The above condition on f_1(a, b) implies another condition which we are more interested in for the time being. Namely, the commutator

\displaystyle [a, b] = \epsilon (f_1(a, b) - f_1(b, a)) + \epsilon^2 (f_2(a, b) - f_2(b, a))

has first-order part \epsilon (f_1(a, b) - f_1(b, a)) = \epsilon \{ a, b \}, and after a quick calculation, it turns out that the fact that [a, b] satisfies the Jacobi identity implies that \{ a, b \} does as well.

This suggests the following definition. A Poisson bracket on A is a Lie bracket \{ a, b \} which is also a biderivation. In formulas, \{ a, b \} : A \otimes A \to A is a k-bilinear map satisfying

  1. \{ a, a \} = 0
  2. \{ a, bc \} = \{ a, b \} c + b \{ a, c \}
  3. \{ a, \{ b, c \} \} = \{ \{ a, b \}, c \} + \{ b, \{ a, c \} \}.

A Poisson algebra is an algebra equipped with a Poisson bracket. Any noncommutative algebra has a canonical Poisson bracket given by the commutator ab - ba, but significantly, even if A is commutative, it can still admit a nontrivial Poisson bracket if it admits any second-order deformations which are noncommutative to first order.

Poisson algebras are the natural setting for the most general form of the Heisenberg picture. Given a Poisson algebra A and a Hamiltonian H, the derivation \{ -, H \} is now the infinitesimal generator of time evolution. The procedure above, where we took the first-order part of a noncommutative deformation, also elegantly explains how Poisson brackets on a quantum system descend to Poisson brackets on a classical system.

Hamiltonian mechanics

Let’s see how this works more explicitly. We return to the setting of a quantum particle in one dimension in a potential. Recall that in this case the Hamiltonian is given by

\displaystyle H = \frac{p^2}{2m} + V(x)

where x, V(x) are multiplication operators and p = - i \hbar \frac{d}{dx}. Suppose for simplicity that V(x) is a polynomial in x. Then all of the operators we care about are more or less contained in the algebra of operators generated by x, p subject to the relation

\displaystyle [x, p] = i \hbar.

Taking the classical limit as above with \epsilon = i \hbar we obtain the commutative algebra \mathbb{C}[x, p] with Poisson bracket uniquely defined by \{ x, p \} = 1 and extended via the Leibniz rule. Recall that \{ a, b \} = D_1(a) D_2(b) - D_1(b) D_2(a) is a Poisson bracket for any two derivations D_1, D_2; this particular Poisson bracket can be written

\displaystyle \{ a, b \} = \frac{\partial a}{\partial x} \frac{\partial b}{\partial p} - \frac{\partial b}{\partial x} \frac{\partial a}{\partial p}

for all a, b \in \mathbb{C}[x, p]. We find that

\displaystyle \{ x, H \} = \frac{\partial H}{\partial p} = \frac{p}{m}

\displaystyle \{ p, H \} = - \frac{\partial H}{\partial x} = -V'(x).

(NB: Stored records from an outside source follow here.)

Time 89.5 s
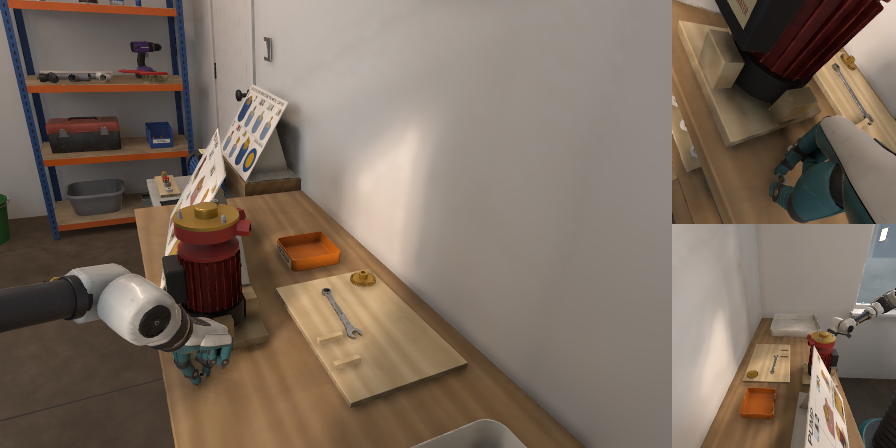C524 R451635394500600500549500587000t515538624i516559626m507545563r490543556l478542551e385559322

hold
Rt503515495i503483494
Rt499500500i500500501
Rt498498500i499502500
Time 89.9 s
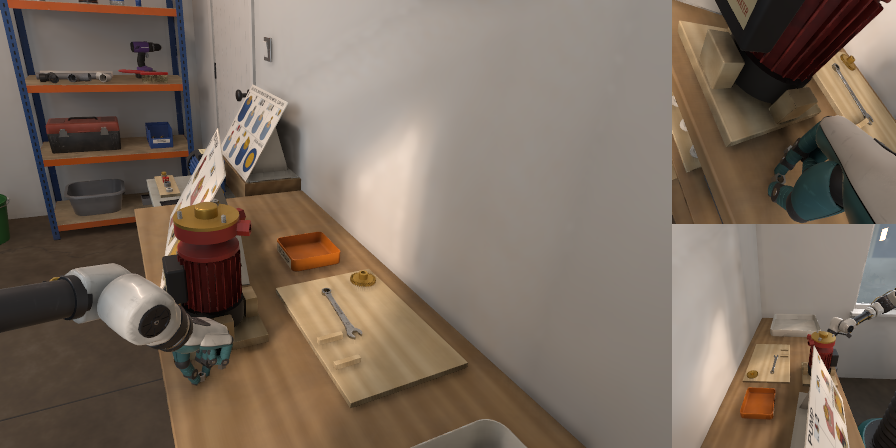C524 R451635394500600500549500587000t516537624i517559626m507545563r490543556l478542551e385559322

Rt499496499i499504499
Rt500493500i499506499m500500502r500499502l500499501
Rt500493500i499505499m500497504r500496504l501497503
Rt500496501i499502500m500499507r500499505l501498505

Since we divided by i \hbar, the infinitesimal generator of time evolution is now given by \{ -, H \}, and so we have recovered Hamilton’s equations (as well as Newton’s second law, again) from the Heisenberg picture.

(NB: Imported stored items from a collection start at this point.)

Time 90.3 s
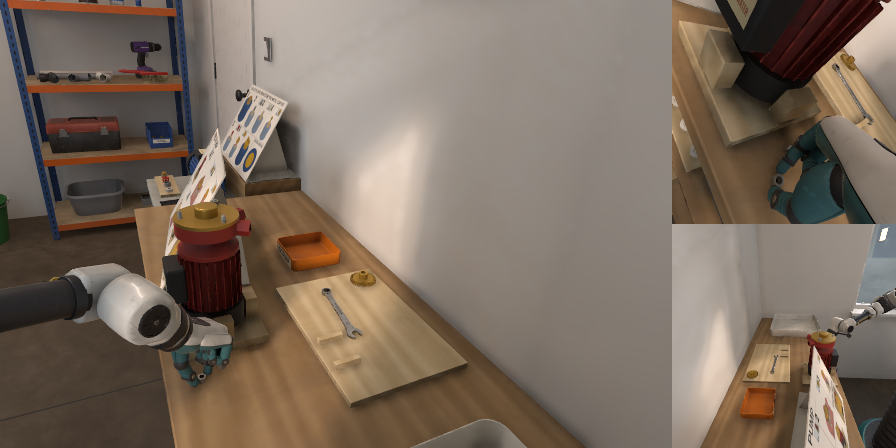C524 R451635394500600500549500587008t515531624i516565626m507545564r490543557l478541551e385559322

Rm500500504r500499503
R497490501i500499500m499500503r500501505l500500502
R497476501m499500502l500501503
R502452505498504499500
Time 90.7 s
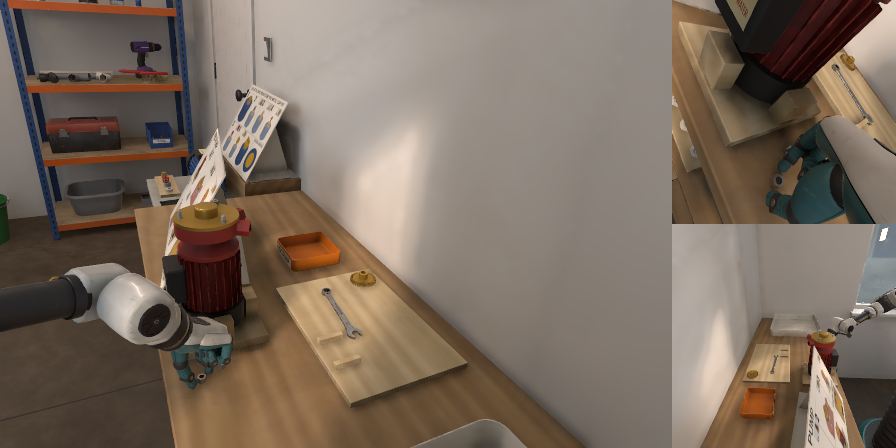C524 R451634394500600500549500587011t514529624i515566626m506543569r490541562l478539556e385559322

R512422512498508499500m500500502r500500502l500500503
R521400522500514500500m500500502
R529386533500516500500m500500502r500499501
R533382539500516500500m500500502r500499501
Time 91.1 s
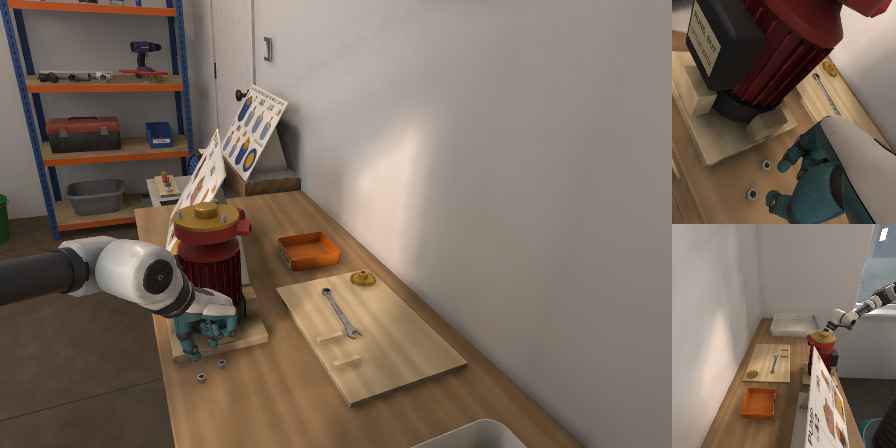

Note that the Poisson bracket defined above naturally extends to the algebra C^{\infty}(\mathbb{R}^2) of smooth functions on the classical phase space \{ (x, p) \in \mathbb{R}^2 \} of a classical particle in one dimension. More generally, given a smooth manifold M, there is a natural Poisson algebra structure on the algebra C^{\infty}(T^{\ast}(M)) of smooth functions on the cotangent bundle of M induced by a canonical symplectic form. In other words, the cotangent bundle is a Poisson manifold.

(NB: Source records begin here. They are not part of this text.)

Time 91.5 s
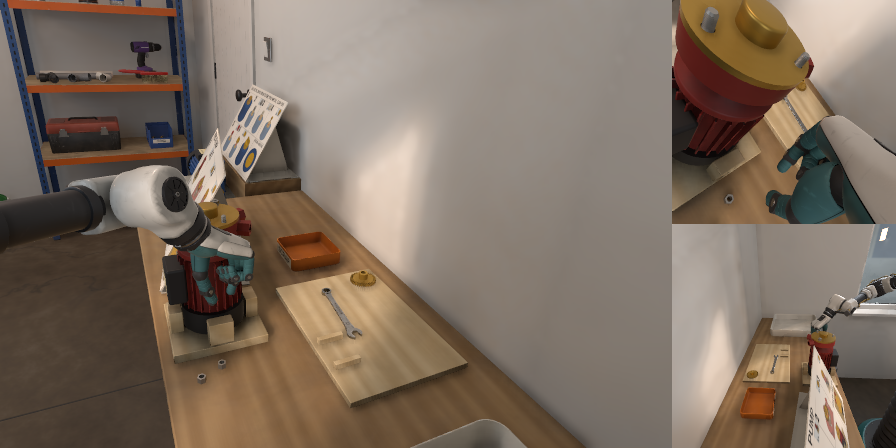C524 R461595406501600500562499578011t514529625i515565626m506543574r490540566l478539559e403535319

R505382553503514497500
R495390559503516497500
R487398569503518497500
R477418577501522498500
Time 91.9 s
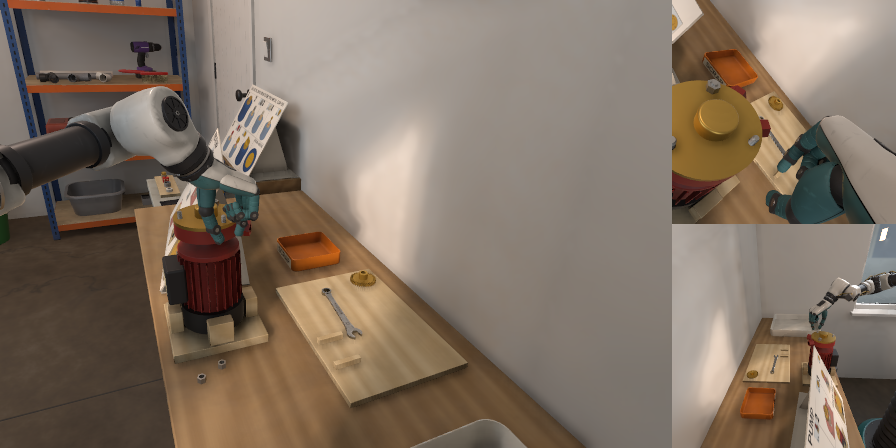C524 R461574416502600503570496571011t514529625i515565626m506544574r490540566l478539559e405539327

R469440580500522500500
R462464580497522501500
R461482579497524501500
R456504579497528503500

A natural question to ask about Poisson manifolds, and more generally about commutative Poisson algebras, is whether they admit a unique formal deformation whose first-order part gives the corresponding Poisson bracket; this is then the unique deformation quantization of the classical system described by the Poisson algebra. That this is true for Poisson manifolds is a deep result of Kontsevich.